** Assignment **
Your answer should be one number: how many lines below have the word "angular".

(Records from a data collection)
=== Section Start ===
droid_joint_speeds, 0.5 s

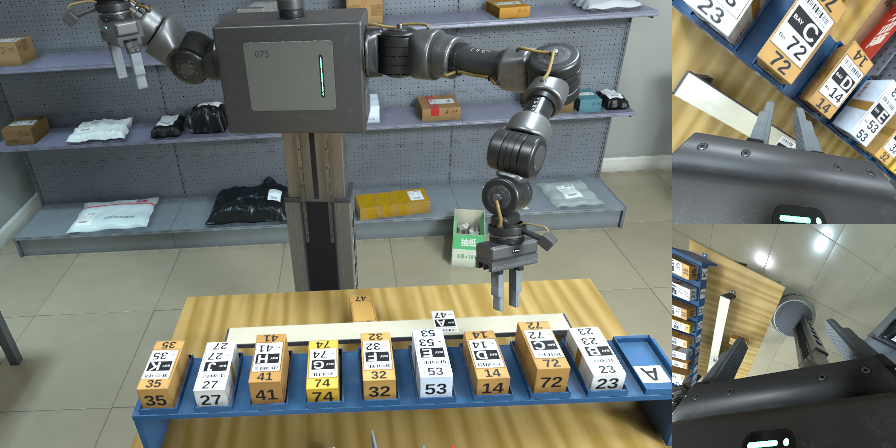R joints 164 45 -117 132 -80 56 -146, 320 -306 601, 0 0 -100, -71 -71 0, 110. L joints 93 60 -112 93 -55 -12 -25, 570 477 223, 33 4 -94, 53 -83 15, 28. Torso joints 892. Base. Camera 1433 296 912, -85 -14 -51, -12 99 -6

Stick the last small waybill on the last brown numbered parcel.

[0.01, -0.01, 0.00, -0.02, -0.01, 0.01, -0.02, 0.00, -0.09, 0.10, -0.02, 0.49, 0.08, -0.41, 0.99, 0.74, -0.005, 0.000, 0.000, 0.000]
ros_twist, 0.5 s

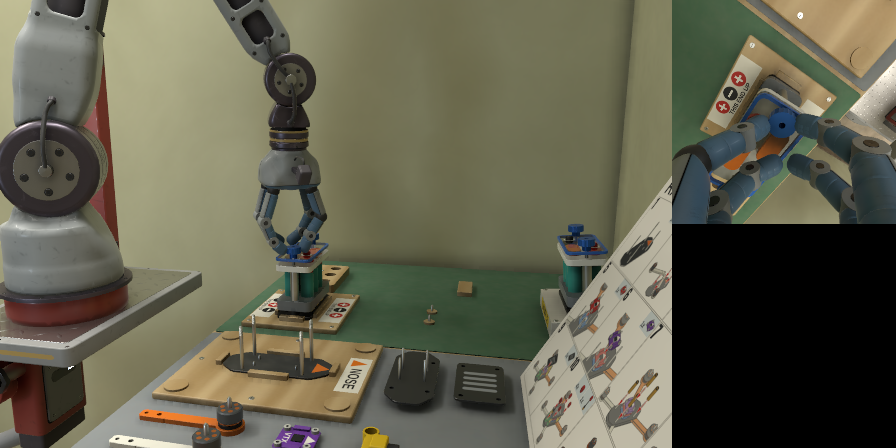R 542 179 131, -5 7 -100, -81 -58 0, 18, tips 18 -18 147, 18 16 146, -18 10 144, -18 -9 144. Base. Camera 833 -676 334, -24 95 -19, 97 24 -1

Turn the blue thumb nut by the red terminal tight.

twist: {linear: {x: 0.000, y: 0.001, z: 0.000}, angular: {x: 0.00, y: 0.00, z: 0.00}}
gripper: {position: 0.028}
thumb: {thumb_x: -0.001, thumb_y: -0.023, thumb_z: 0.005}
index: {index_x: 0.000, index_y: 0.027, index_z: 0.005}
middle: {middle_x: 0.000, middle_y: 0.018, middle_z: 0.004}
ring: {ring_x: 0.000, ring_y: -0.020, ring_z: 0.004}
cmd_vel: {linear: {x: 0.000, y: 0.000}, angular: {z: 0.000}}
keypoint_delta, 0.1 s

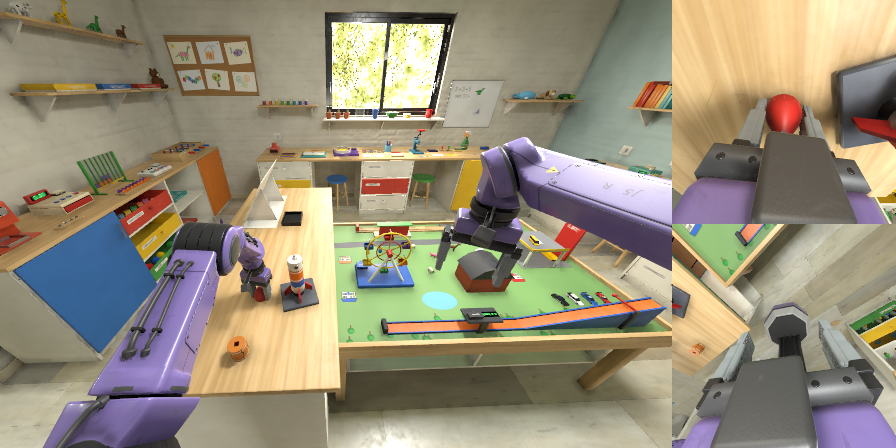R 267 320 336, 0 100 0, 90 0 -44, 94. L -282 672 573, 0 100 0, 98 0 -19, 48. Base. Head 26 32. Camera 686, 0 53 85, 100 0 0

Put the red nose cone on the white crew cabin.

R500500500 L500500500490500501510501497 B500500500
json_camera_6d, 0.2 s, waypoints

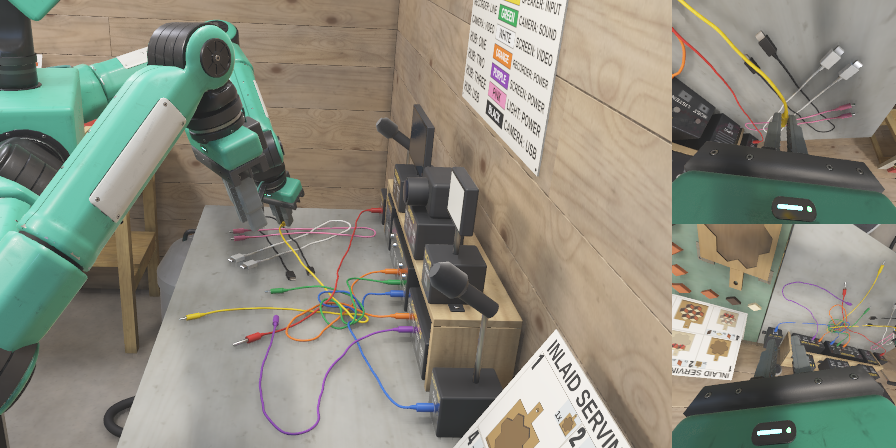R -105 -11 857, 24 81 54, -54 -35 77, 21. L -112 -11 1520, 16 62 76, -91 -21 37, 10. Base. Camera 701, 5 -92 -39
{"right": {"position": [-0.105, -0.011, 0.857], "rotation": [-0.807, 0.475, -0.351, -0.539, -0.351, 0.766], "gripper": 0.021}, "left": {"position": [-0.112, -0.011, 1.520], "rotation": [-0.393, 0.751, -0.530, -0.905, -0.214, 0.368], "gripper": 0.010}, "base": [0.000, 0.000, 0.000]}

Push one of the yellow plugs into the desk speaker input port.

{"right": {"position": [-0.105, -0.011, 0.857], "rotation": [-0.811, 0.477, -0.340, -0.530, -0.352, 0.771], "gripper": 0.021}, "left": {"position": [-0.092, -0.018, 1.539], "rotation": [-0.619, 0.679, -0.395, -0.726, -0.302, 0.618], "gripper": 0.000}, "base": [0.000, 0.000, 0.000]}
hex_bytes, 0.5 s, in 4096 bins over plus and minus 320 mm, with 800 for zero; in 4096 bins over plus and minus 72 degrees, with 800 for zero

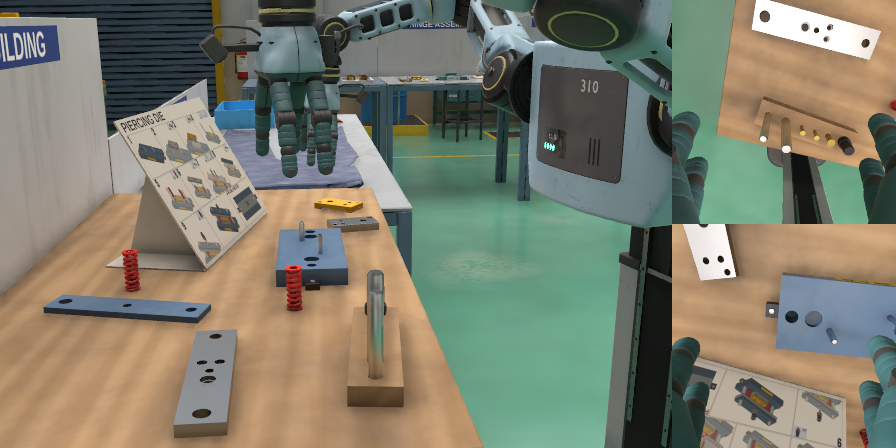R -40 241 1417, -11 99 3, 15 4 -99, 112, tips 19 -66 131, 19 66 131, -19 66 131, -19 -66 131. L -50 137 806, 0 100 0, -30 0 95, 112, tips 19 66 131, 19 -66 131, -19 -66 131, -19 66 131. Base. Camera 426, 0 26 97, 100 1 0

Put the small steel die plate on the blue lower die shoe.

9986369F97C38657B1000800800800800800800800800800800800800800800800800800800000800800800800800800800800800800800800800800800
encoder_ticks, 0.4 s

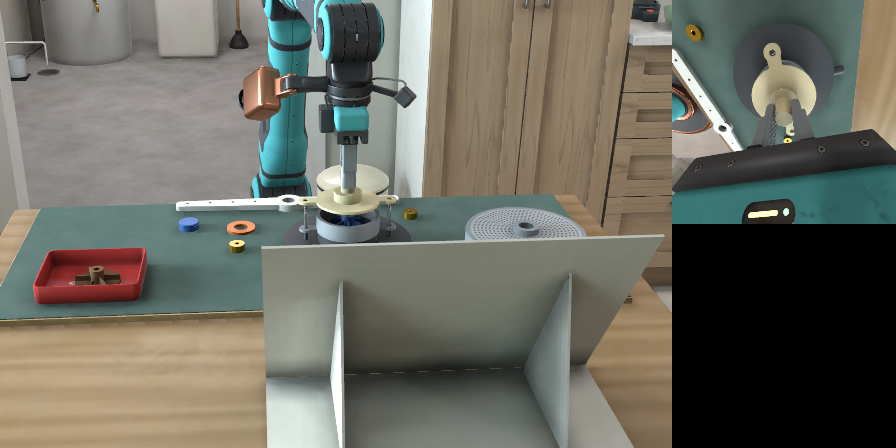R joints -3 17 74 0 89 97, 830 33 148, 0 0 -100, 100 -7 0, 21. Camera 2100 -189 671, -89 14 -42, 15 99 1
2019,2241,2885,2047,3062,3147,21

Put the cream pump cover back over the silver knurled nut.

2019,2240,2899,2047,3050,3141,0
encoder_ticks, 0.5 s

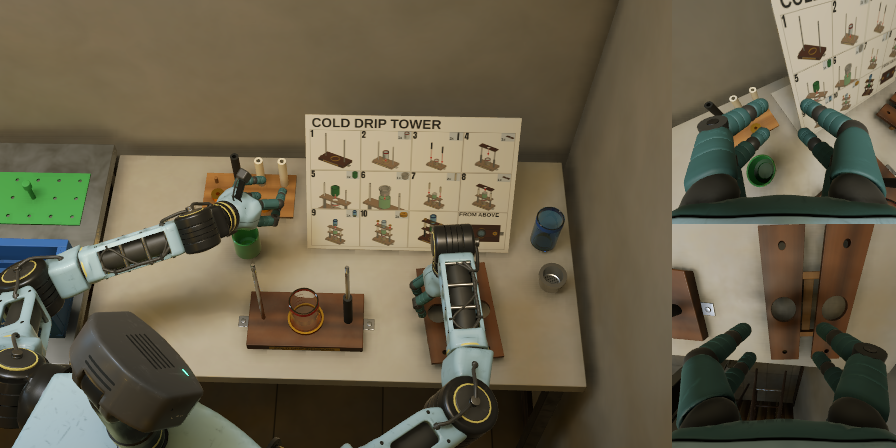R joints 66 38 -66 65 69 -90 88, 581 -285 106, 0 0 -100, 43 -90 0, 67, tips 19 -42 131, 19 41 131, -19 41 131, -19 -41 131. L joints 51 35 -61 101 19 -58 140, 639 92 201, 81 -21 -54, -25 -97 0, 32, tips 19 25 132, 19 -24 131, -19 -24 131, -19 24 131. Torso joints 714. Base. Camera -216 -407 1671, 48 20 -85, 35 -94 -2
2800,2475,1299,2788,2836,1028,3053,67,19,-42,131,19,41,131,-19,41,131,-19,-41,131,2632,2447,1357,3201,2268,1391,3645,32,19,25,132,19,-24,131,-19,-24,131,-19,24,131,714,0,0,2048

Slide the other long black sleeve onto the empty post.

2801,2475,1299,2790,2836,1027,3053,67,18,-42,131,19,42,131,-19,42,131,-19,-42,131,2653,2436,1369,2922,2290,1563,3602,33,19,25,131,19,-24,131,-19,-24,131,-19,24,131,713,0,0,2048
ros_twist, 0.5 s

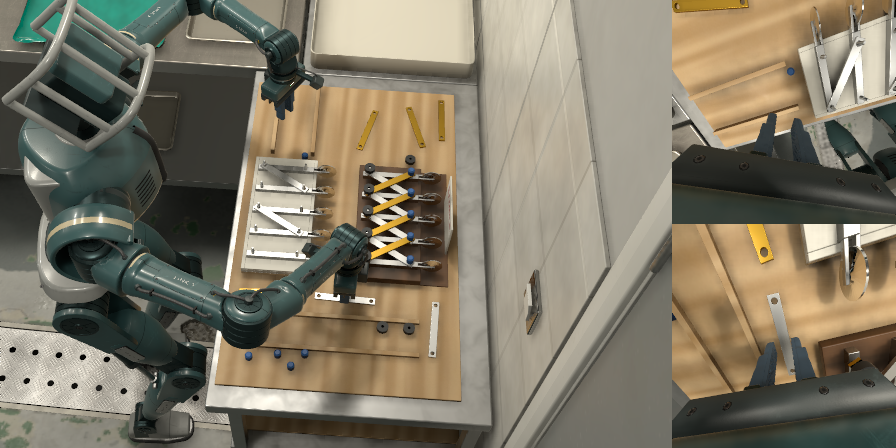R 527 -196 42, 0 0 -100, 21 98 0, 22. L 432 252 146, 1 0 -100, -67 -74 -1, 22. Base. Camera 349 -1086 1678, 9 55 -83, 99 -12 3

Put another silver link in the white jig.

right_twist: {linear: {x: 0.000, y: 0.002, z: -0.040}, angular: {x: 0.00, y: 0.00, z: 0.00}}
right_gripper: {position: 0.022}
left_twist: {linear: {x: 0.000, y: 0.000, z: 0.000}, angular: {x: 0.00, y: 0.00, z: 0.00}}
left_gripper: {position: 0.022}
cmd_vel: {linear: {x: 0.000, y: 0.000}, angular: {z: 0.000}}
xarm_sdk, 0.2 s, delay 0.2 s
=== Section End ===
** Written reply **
5